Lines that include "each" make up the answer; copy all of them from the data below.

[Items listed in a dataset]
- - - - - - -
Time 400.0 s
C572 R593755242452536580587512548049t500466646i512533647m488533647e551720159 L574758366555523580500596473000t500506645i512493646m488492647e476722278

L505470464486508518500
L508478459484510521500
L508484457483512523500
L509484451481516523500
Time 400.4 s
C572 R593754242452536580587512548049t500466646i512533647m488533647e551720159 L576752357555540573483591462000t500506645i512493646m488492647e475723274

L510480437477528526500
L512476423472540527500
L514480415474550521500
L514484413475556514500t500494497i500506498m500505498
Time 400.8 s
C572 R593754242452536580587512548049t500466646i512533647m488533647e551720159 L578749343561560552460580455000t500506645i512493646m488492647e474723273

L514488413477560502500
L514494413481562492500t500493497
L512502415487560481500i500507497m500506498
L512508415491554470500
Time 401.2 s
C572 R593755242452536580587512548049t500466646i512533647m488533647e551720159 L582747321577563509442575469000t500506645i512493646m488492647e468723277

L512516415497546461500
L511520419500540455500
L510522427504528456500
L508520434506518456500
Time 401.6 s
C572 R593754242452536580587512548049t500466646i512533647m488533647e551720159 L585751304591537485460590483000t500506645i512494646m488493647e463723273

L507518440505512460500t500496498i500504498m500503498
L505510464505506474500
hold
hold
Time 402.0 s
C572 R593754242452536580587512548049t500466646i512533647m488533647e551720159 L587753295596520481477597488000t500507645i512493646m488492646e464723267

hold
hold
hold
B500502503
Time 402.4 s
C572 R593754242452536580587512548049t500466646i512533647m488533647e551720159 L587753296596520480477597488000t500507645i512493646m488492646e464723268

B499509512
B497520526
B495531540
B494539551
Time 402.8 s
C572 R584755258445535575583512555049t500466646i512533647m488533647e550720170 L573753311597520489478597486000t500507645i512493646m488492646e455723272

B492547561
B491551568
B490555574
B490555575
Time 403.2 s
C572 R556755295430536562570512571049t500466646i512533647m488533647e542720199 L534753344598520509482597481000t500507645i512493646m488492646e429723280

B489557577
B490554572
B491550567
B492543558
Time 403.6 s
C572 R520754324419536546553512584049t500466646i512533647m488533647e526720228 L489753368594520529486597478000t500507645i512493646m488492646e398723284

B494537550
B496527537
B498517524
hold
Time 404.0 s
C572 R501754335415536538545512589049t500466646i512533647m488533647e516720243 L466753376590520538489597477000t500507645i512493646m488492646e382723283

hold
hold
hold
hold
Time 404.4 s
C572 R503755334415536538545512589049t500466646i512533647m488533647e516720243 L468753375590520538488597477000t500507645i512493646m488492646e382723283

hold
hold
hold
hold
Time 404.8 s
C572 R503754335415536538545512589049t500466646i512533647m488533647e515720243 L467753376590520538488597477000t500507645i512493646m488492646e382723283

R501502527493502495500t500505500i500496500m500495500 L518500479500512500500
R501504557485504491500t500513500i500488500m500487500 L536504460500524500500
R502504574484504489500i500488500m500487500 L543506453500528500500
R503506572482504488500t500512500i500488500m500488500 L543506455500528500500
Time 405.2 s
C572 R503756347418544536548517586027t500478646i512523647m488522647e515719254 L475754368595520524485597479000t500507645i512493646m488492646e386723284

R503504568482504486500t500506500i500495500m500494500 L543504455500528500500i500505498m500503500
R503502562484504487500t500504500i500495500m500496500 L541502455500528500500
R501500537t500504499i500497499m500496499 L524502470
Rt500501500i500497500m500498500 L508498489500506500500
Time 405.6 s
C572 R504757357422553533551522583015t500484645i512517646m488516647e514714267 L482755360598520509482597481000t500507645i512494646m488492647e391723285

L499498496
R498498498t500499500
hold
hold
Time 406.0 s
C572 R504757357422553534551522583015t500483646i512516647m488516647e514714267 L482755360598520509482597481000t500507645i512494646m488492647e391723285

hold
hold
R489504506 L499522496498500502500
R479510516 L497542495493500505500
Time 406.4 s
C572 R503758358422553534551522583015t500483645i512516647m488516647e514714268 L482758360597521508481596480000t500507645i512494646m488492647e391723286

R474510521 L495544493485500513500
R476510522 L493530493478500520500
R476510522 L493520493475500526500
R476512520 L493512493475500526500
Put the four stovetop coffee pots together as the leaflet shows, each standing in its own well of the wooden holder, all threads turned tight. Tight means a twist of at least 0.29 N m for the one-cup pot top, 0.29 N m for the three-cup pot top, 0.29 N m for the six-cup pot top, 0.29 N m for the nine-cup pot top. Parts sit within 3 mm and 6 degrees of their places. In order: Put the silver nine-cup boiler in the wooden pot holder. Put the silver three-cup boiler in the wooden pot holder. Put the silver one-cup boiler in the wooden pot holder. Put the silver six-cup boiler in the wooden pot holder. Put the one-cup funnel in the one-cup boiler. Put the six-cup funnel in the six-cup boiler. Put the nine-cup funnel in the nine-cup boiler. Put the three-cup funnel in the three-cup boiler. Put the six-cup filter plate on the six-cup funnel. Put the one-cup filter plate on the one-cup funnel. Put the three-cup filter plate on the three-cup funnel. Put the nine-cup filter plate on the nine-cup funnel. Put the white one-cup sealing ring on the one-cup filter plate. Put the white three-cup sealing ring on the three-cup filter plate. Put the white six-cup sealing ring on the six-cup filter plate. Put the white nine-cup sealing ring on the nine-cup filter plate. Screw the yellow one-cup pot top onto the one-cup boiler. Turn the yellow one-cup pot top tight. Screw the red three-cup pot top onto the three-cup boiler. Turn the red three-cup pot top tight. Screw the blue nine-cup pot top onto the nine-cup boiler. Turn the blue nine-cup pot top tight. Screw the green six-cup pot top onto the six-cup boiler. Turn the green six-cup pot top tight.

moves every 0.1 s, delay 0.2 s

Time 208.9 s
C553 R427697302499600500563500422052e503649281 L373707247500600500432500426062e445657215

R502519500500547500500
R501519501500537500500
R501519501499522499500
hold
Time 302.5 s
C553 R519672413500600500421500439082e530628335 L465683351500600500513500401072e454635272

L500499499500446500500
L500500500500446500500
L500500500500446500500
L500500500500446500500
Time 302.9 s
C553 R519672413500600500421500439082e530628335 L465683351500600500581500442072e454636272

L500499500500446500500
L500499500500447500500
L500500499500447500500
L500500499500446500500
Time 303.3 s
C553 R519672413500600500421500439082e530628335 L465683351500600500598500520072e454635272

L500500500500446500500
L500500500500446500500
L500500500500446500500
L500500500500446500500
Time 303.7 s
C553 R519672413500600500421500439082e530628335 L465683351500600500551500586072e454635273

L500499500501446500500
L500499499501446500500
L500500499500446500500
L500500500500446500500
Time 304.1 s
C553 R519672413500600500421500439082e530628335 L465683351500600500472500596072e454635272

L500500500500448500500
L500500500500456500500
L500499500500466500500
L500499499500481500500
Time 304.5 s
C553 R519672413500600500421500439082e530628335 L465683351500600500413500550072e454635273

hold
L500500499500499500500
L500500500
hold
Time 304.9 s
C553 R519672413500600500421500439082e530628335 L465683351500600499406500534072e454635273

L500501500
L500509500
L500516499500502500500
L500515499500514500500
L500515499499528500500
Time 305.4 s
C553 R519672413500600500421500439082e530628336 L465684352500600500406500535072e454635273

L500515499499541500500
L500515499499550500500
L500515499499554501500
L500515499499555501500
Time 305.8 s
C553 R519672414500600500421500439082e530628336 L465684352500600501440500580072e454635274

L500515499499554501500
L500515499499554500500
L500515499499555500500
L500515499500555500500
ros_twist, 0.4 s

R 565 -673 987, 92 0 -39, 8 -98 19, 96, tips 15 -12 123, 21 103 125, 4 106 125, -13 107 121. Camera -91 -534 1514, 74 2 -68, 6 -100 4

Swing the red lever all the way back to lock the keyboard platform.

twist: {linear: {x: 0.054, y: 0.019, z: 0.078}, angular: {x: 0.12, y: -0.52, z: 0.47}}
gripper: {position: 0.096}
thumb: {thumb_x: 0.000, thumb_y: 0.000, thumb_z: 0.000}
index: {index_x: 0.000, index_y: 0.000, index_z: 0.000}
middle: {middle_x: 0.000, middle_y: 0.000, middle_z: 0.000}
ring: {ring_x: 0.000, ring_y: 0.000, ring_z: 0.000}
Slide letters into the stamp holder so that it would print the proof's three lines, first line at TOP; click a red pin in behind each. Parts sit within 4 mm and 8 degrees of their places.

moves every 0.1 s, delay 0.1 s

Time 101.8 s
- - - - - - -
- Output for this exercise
Put the four stovetop coffee pots together as the leaflet shows, each standing in its own well of the wooden holder, all threads turned tight. Tight means a twist of at least 0.29 N m for the one-cup pot top, 0.29 N m for the three-cup pot top, 0.29 N m for the six-cup pot top, 0.29 N m for the nine-cup pot top. Parts sit within 3 mm and 6 degrees of their places. In order: Put the silver nine-cup boiler in the wooden pot holder. Put the silver three-cup boiler in the wooden pot holder. Put the silver one-cup boiler in the wooden pot holder. Put the silver six-cup boiler in the wooden pot holder. Put the one-cup funnel in the one-cup boiler. Put the six-cup funnel in the six-cup boiler. Put the nine-cup funnel in the nine-cup boiler. Put the three-cup funnel in the three-cup boiler. Put the six-cup filter plate on the six-cup funnel. Put the one-cup filter plate on the one-cup funnel. Put the three-cup filter plate on the three-cup funnel. Put the nine-cup filter plate on the nine-cup funnel. Put the white one-cup sealing ring on the one-cup filter plate. Put the white three-cup sealing ring on the three-cup filter plate. Put the white six-cup sealing ring on the six-cup filter plate. Put the white nine-cup sealing ring on the nine-cup filter plate. Screw the yellow one-cup pot top onto the one-cup boiler. Turn the yellow one-cup pot top tight. Screw the red three-cup pot top onto the three-cup boiler. Turn the red three-cup pot top tight. Screw the blue nine-cup pot top onto the nine-cup boiler. Turn the blue nine-cup pot top tight. Screw the green six-cup pot top onto the six-cup boiler. Turn the green six-cup pot top tight.
Slide letters into the stamp holder so that it would print the proof's three lines, first line at TOP; click a red pin in behind each. Parts sit within 4 mm and 8 degrees of their places.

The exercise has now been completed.